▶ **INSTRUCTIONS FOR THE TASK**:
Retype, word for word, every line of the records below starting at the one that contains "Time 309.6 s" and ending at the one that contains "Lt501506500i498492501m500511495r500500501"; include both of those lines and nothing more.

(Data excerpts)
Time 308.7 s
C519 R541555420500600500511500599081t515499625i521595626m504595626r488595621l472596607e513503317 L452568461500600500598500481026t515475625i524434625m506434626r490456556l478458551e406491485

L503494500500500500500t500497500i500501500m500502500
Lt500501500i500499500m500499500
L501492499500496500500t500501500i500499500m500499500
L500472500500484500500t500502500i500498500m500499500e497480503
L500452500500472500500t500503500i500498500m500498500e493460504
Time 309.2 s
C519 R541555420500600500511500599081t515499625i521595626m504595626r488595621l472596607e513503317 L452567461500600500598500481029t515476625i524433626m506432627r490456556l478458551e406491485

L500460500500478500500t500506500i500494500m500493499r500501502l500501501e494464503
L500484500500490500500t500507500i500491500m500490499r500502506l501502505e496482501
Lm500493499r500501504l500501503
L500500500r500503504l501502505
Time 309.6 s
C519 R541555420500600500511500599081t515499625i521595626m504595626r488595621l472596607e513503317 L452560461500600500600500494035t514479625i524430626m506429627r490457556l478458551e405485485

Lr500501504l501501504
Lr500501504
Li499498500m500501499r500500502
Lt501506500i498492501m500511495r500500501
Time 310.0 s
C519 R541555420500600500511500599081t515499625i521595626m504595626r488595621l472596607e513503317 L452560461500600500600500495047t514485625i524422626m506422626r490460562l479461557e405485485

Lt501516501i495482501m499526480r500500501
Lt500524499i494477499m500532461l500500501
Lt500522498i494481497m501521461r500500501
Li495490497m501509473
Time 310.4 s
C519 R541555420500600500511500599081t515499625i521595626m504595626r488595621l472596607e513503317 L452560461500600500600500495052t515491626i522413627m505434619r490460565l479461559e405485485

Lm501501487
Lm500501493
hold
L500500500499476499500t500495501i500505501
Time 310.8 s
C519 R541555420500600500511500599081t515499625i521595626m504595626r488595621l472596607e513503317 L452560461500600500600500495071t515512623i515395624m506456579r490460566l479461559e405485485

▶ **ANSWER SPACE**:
Time 309.6 s
C519 R541555420500600500511500599081t515499625i521595626m504595626r488595621l472596607e513503317 L452560461500600500600500494035t514479625i524430626m506429627r490457556l478458551e405485485

Lr500501504l501501504
Lr500501504
Li499498500m500501499r500500502
Lt501506500i498492501m500511495r500500501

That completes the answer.